Бэзил шагал впереди, подняв воротник, вглядываясь в сумерки, словно какой-то гротескный Наполеон. Сгущалась мгла, стояла тишина, мы шли против ветра, по лугу, когда наш вожатый повернулся, и я разглядел на его лице широкую улыбку победителя.
– Ну, вот! – воскликнул он, вынимая руки из карманов. – Пришли. – И он хлопнул в ладоши, не снимая перчаток.
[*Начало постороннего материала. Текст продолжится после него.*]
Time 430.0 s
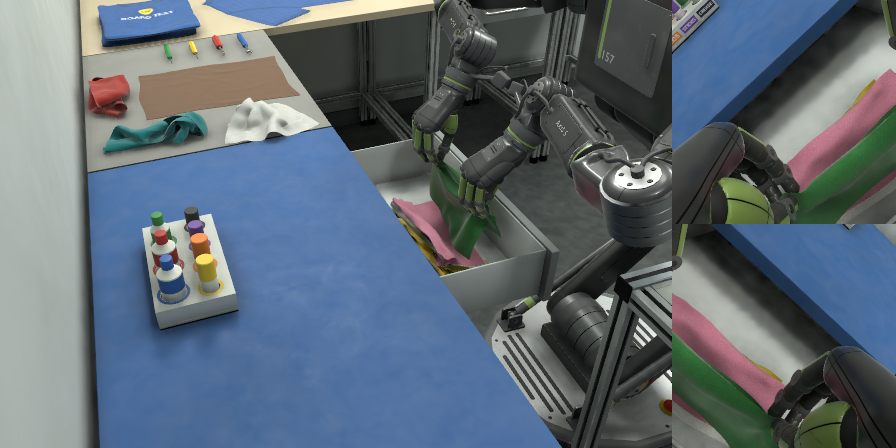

Ветер горестно выл над неприютным лугом; два вяза нависли над нами бесформенными тучами. До самого горизонта здесь не было никого, даже зверя, а посреди пустыни стоял Бэзил Грант, потирая руки, словно гостеприимный кабатчик в дверях своего кабачка.
– Хорошо вернуться к цивилизации! – весело сказал он. – Вот говорят, что в ней нет поэзии. Не верьте, это – заблуждение цивилизованных людей. Подождите, пока вы и впрямь затеряетесь в природе, среди бесовских лесов и жестоких цветов. Тогда вы и поймете, что нет звезды, подобной звезде очага; нет реки, подобной реке вина, доброго красного вина, которое вы, мистер Руперт Грант, будете через две-три минуты поглощать без всякой меры.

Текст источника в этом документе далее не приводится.